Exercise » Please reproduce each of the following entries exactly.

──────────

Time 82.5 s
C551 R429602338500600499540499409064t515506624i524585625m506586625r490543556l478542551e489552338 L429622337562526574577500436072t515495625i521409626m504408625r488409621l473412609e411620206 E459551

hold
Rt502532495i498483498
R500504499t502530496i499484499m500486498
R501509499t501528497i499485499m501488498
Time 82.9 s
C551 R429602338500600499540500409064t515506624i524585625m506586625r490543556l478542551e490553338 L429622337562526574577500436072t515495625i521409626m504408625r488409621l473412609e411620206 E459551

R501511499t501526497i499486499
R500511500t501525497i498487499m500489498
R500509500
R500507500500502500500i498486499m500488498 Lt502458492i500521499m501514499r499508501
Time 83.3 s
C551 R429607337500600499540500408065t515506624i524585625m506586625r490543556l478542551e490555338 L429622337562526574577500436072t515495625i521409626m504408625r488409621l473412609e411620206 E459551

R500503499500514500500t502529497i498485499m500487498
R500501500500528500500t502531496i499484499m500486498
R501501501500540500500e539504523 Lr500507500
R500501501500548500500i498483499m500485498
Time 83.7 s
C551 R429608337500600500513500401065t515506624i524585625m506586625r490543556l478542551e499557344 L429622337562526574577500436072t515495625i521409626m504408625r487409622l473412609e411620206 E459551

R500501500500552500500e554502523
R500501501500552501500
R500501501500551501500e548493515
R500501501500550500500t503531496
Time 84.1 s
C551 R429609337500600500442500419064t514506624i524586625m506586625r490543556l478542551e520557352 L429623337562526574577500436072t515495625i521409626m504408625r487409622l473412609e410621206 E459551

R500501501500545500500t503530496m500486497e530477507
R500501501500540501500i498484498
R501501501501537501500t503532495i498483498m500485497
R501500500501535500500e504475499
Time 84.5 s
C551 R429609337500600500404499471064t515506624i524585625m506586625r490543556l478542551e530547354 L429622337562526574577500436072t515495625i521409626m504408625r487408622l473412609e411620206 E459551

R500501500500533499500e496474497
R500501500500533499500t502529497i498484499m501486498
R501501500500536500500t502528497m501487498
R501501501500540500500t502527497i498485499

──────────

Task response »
Time 82.5 s
C551 R429602338500600499540499409064t515506624i524585625m506586625r490543556l478542551e489552338 L429622337562526574577500436072t515495625i521409626m504408625r488409621l473412609e411620206 E459551

hold
Rt502532495i498483498
R500504499t502530496i499484499m500486498
R501509499t501528497i499485499m501488498
Time 82.9 s
C551 R429602338500600499540500409064t515506624i524585625m506586625r490543556l478542551e490553338 L429622337562526574577500436072t515495625i521409626m504408625r488409621l473412609e411620206 E459551

R501511499t501526497i499486499
R500511500t501525497i498487499m500489498
R500509500
R500507500500502500500i498486499m500488498 Lt502458492i500521499m501514499r499508501
Time 83.3 s
C551 R429607337500600499540500408065t515506624i524585625m506586625r490543556l478542551e490555338 L429622337562526574577500436072t515495625i521409626m504408625r488409621l473412609e411620206 E459551

R500503499500514500500t502529497i498485499m500487498
R500501500500528500500t502531496i499484499m500486498
R501501501500540500500e539504523 Lr500507500
R500501501500548500500i498483499m500485498
Time 83.7 s
C551 R429608337500600500513500401065t515506624i524585625m506586625r490543556l478542551e499557344 L429622337562526574577500436072t515495625i521409626m504408625r487409622l473412609e411620206 E459551

R500501500500552500500e554502523
R500501501500552501500
R500501501500551501500e548493515
R500501501500550500500t503531496
Time 84.1 s
C551 R429609337500600500442500419064t514506624i524586625m506586625r490543556l478542551e520557352 L429623337562526574577500436072t515495625i521409626m504408625r487409622l473412609e410621206 E459551

R500501501500545500500t503530496m500486497e530477507
R500501501500540501500i498484498
R501501501501537501500t503532495i498483498m500485497
R501500500501535500500e504475499
Time 84.5 s
C551 R429609337500600500404499471064t515506624i524585625m506586625r490543556l478542551e530547354 L429622337562526574577500436072t515495625i521409626m504408625r487408622l473412609e411620206 E459551

R500501500500533499500e496474497
R500501500500533499500t502529497i498484499m501486498
R501501500500536500500t502528497m501487498
R501501501500540500500t502527497i498485499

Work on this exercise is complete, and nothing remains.